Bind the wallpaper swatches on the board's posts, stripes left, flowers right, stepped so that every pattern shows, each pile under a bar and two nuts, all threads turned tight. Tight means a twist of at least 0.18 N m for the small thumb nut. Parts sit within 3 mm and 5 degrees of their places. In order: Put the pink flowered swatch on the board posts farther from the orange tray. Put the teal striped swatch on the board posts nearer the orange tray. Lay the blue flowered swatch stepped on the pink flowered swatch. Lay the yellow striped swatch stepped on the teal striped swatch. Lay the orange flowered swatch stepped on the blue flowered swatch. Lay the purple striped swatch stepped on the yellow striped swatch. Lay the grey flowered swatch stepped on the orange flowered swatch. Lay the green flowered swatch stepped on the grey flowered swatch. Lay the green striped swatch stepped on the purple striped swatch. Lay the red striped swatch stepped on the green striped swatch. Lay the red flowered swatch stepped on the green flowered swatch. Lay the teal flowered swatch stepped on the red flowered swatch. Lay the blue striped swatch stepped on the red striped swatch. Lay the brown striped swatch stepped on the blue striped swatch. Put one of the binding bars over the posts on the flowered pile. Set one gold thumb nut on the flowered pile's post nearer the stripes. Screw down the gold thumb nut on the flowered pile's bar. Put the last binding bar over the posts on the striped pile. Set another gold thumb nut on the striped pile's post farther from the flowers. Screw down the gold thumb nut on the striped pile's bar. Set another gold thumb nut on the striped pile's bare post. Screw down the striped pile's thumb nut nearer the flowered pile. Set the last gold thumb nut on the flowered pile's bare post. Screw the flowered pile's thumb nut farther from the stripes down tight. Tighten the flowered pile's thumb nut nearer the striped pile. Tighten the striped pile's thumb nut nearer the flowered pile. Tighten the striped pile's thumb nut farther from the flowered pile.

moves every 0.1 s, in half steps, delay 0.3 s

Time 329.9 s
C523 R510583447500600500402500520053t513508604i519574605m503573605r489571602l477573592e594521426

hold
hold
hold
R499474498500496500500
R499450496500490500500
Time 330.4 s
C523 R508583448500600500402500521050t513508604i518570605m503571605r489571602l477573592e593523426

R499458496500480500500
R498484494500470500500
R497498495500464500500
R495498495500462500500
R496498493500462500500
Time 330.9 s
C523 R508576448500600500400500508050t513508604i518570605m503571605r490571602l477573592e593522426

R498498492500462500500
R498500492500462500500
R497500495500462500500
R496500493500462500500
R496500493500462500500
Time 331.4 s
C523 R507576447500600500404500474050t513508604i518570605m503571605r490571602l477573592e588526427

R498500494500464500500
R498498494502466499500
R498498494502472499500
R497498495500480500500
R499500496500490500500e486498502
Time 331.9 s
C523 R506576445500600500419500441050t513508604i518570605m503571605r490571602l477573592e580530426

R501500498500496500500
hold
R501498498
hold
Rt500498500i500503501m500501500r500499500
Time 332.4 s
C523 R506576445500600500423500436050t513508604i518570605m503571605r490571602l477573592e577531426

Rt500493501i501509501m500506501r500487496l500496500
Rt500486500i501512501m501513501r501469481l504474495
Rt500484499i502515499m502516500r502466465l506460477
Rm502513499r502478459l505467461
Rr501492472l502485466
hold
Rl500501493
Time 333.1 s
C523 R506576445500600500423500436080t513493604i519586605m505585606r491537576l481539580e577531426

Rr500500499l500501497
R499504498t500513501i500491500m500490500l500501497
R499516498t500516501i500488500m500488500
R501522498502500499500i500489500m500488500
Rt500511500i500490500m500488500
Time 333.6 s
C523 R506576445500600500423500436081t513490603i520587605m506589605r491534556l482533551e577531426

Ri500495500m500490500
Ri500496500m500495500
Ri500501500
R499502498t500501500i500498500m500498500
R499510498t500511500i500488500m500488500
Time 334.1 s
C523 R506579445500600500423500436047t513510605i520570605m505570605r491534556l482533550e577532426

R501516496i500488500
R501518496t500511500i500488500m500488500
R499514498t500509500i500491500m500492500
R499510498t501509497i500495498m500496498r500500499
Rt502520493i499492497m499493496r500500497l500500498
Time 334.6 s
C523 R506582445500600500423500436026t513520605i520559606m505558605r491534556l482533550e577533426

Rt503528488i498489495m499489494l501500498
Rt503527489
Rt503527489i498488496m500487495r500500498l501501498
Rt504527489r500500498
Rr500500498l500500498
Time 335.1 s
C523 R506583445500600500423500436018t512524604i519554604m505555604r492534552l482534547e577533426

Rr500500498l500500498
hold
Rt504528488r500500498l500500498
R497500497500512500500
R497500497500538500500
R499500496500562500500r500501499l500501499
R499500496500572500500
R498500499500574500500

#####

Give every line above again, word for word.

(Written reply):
Bind the wallpaper swatches on the board's posts, stripes left, flowers right, stepped so that every pattern shows, each pile under a bar and two nuts, all threads turned tight. Tight means a twist of at least 0.18 N m for the small thumb nut. Parts sit within 3 mm and 5 degrees of their places. In order: Put the pink flowered swatch on the board posts farther from the orange tray. Put the teal striped swatch on the board posts nearer the orange tray. Lay the blue flowered swatch stepped on the pink flowered swatch. Lay the yellow striped swatch stepped on the teal striped swatch. Lay the orange flowered swatch stepped on the blue flowered swatch. Lay the purple striped swatch stepped on the yellow striped swatch. Lay the grey flowered swatch stepped on the orange flowered swatch. Lay the green flowered swatch stepped on the grey flowered swatch. Lay the green striped swatch stepped on the purple striped swatch. Lay the red striped swatch stepped on the green striped swatch. Lay the red flowered swatch stepped on the green flowered swatch. Lay the teal flowered swatch stepped on the red flowered swatch. Lay the blue striped swatch stepped on the red striped swatch. Lay the brown striped swatch stepped on the blue striped swatch. Put one of the binding bars over the posts on the flowered pile. Set one gold thumb nut on the flowered pile's post nearer the stripes. Screw down the gold thumb nut on the flowered pile's bar. Put the last binding bar over the posts on the striped pile. Set another gold thumb nut on the striped pile's post farther from the flowers. Screw down the gold thumb nut on the striped pile's bar. Set another gold thumb nut on the striped pile's bare post. Screw down the striped pile's thumb nut nearer the flowered pile. Set the last gold thumb nut on the flowered pile's bare post. Screw the flowered pile's thumb nut farther from the stripes down tight. Tighten the flowered pile's thumb nut nearer the striped pile. Tighten the striped pile's thumb nut nearer the flowered pile. Tighten the striped pile's thumb nut farther from the flowered pile.

moves every 0.1 s, in half steps, delay 0.3 s

Time 329.9 s
C523 R510583447500600500402500520053t513508604i519574605m503573605r489571602l477573592e594521426

hold
hold
hold
R499474498500496500500
R499450496500490500500
Time 330.4 s
C523 R508583448500600500402500521050t513508604i518570605m503571605r489571602l477573592e593523426

R499458496500480500500
R498484494500470500500
R497498495500464500500
R495498495500462500500
R496498493500462500500
Time 330.9 s
C523 R508576448500600500400500508050t513508604i518570605m503571605r490571602l477573592e593522426

R498498492500462500500
R498500492500462500500
R497500495500462500500
R496500493500462500500
R496500493500462500500
Time 331.4 s
C523 R507576447500600500404500474050t513508604i518570605m503571605r490571602l477573592e588526427

R498500494500464500500
R498498494502466499500
R498498494502472499500
R497498495500480500500
R499500496500490500500e486498502
Time 331.9 s
C523 R506576445500600500419500441050t513508604i518570605m503571605r490571602l477573592e580530426

R501500498500496500500
hold
R501498498
hold
Rt500498500i500503501m500501500r500499500
Time 332.4 s
C523 R506576445500600500423500436050t513508604i518570605m503571605r490571602l477573592e577531426

Rt500493501i501509501m500506501r500487496l500496500
Rt500486500i501512501m501513501r501469481l504474495
Rt500484499i502515499m502516500r502466465l506460477
Rm502513499r502478459l505467461
Rr501492472l502485466
hold
Rl500501493
Time 333.1 s
C523 R506576445500600500423500436080t513493604i519586605m505585606r491537576l481539580e577531426

Rr500500499l500501497
R499504498t500513501i500491500m500490500l500501497
R499516498t500516501i500488500m500488500
R501522498502500499500i500489500m500488500
Rt500511500i500490500m500488500
Time 333.6 s
C523 R506576445500600500423500436081t513490603i520587605m506589605r491534556l482533551e577531426

Ri500495500m500490500
Ri500496500m500495500
Ri500501500
R499502498t500501500i500498500m500498500
R499510498t500511500i500488500m500488500
Time 334.1 s
C523 R506579445500600500423500436047t513510605i520570605m505570605r491534556l482533550e577532426

R501516496i500488500
R501518496t500511500i500488500m500488500
R499514498t500509500i500491500m500492500
R499510498t501509497i500495498m500496498r500500499
Rt502520493i499492497m499493496r500500497l500500498
Time 334.6 s
C523 R506582445500600500423500436026t513520605i520559606m505558605r491534556l482533550e577533426

Rt503528488i498489495m499489494l501500498
Rt503527489
Rt503527489i498488496m500487495r500500498l501501498
Rt504527489r500500498
Rr500500498l500500498
Time 335.1 s
C523 R506583445500600500423500436018t512524604i519554604m505555604r492534552l482534547e577533426

Rr500500498l500500498
hold
Rt504528488r500500498l500500498
R497500497500512500500
R497500497500538500500
R499500496500562500500r500501499l500501499
R499500496500572500500
R498500499500574500500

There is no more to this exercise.